Researchers from Skoltech (part of the VEB.RF Group) have uncovered the molecular mechanisms that make one of the most persistent laboratory contaminants — bacteriophage T1 — unusually resilient and dangerous to bacterial cultures. The findings could add more to the explanation of the nature of contamination in microbiological laboratories and biotech production facilities, and also offer a protective solution: the use of a resistant bacterial strain that can be implemented in laboratory practice immediately. The work was published in the International Journal of Molecular Sciences and supported by Russian Science Foundation grants.
Bacteriophages — viruses that kill bacteria — are indispensable in biotechnology and medicine, but in laboratories they often cause considerable problems. For example, T1 family phages can survive for years on equipment, pass through filters, and destroy an entire bacterial culture overnight, disrupting an experiment or production run. They are difficult to eliminate even with harsh sterilization methods. For a long time, it remained unclear which specific genes and proteins confer such resilience.
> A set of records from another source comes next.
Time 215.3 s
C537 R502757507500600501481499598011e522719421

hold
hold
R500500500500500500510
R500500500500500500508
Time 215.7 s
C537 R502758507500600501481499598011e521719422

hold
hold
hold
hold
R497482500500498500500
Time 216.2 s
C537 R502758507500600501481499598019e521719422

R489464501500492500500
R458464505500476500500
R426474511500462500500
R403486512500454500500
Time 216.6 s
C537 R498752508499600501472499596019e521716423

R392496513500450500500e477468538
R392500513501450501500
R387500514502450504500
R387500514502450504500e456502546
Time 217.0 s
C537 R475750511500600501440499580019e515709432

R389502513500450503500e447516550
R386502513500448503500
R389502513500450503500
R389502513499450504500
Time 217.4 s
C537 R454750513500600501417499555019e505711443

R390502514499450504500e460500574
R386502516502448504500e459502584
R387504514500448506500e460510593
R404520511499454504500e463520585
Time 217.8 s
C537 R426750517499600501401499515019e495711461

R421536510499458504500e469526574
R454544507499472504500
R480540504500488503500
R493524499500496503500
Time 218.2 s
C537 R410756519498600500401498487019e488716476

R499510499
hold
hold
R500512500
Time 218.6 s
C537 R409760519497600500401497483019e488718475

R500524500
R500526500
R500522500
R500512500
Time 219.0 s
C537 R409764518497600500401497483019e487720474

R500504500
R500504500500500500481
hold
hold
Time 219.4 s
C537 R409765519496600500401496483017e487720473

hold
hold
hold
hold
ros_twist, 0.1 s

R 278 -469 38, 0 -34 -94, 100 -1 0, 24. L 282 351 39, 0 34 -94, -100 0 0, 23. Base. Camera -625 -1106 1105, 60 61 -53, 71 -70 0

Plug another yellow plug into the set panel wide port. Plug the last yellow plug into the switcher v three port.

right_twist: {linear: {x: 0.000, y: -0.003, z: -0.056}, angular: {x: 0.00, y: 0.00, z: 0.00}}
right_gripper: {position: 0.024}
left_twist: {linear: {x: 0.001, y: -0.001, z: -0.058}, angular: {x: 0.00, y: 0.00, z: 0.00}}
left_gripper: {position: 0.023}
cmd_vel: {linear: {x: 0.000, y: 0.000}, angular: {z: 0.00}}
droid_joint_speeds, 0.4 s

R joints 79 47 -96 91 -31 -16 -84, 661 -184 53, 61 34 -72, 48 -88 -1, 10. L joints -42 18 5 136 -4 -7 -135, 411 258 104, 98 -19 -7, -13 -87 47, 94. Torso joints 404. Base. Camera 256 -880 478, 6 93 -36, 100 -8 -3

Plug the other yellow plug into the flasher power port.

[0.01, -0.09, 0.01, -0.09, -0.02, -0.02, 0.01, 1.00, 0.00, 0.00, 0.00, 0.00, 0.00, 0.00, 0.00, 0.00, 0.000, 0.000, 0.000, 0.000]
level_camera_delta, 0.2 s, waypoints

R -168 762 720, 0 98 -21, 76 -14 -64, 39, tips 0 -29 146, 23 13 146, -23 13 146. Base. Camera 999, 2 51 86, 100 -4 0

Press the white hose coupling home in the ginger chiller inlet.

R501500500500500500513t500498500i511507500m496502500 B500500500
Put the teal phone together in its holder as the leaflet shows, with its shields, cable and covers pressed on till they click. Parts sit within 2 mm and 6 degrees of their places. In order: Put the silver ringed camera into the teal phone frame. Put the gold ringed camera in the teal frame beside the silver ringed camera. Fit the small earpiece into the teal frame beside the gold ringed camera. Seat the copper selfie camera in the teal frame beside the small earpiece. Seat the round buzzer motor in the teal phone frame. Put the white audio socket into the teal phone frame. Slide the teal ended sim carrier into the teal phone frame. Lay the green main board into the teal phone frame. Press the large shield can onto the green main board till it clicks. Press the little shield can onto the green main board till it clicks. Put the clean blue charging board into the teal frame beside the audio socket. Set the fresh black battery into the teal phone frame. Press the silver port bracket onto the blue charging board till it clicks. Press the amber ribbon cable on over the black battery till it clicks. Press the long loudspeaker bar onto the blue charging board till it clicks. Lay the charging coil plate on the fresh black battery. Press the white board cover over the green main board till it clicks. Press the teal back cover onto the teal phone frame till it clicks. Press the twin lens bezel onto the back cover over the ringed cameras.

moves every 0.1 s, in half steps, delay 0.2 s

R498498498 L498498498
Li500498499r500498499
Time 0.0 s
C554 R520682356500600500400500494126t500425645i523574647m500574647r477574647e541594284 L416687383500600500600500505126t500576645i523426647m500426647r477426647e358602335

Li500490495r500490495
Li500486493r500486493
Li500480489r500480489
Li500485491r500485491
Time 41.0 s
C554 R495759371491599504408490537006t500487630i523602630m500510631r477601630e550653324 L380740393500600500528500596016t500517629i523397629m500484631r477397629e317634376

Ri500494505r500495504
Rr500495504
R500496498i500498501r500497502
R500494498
A research team led by Artem Isaev, the head of the Laboratory for Metagenome Analysis at the Skoltech Biomed Technologies Center and a recipient of the Russian Federation Presidential Prize in Science and Innovation for Young Scientists in 2025, isolated a new phage from river water in Kaliningrad, naming it KanT1 after Immanuel Kant. It was found to infect a wide range of E. coli strains, including those used in laboratories, and to be resistant to many disinfection methods.
“We discovered that KanT1 was constantly contaminating our samples, and this became the starting point for a systematic study of its genome. To better understand how to fight this ‘enemy,’ we decided to try to determine what makes this virus so resilient,” said Artem Isaev. “It turned out that standard annotation methods, which compare genes based on sequence, were failing to identify many important proteins in these phages — we managed to detect them and predict their functions through protein structure analysis.”
A key novelty of the work was the use of protein structure prediction methods. Using AlphaFold3 — an AI-based system for predicting protein structures — the scientists were able to characterize the functions of proteins previously considered hypothetical, which account for nearly half of the genome. The authors discovered a protein with a particular structure — the so-called SH3 domain. Previously, such structures had only been found in viruses that infect bacteria with thick, robust cell walls — so-called Gram-positive bacteria. This is the first time such a protein has been found in a virus of E. coli, which has a thin cell wall. It is located near a group of genes responsible for destroying the bacterial cell from within to release new viral particles.
“Finding an SH3 domain in a phage that infects a Gram-negative bacterium came as a surprise to us. We hypothesize that the SH3 protein helps the phage more efficiently destroy the cell from within, which may explain its aggressiveness and ability to spread rapidly through a culture,” said Arina Eremina, one of the lead authors of the study, an undergraduate student at HSE University completing her project at the Laboratory for Metagenome Analysis at the Skoltech Biomed Technologies Center.
Comparative analysis of 522 genomes of related phages showed that the SH3 domain is found in more than a third of them, but is far from universal. This suggests its role as an additional evolutionary tool that phages can acquire to enhance their efficiency. The authors also refined the function of another key mechanism — superinfection exclusion — which allows the virus to “take over” a cell and block reinfection by other phages.
“Our study demonstrates that even such a well-studied object as phage T1 contains a significant number of yet uncharacterized genes. The use of protein structure prediction methods allowed us to penetrate this ‘dark matter’ of the viral genome and identify functionally significant components. In the long term, understanding such mechanisms will aid in the development of new phage-based antibacterial agents,” shared Polina Iarema, one of the lead authors of the study, a PhD student at Skoltech in the Life Sciences program.
The work explains why T1-like phages contaminate laboratory cultures and offers a solution to the problem. The researchers found that the E. coli HS strain — a bacterium normally found in the human gut — is completely resistant to these viruses. This means that in laboratories where contaminating phages are particularly problematic, this strain can be used instead of strains sensitive to phage contamination.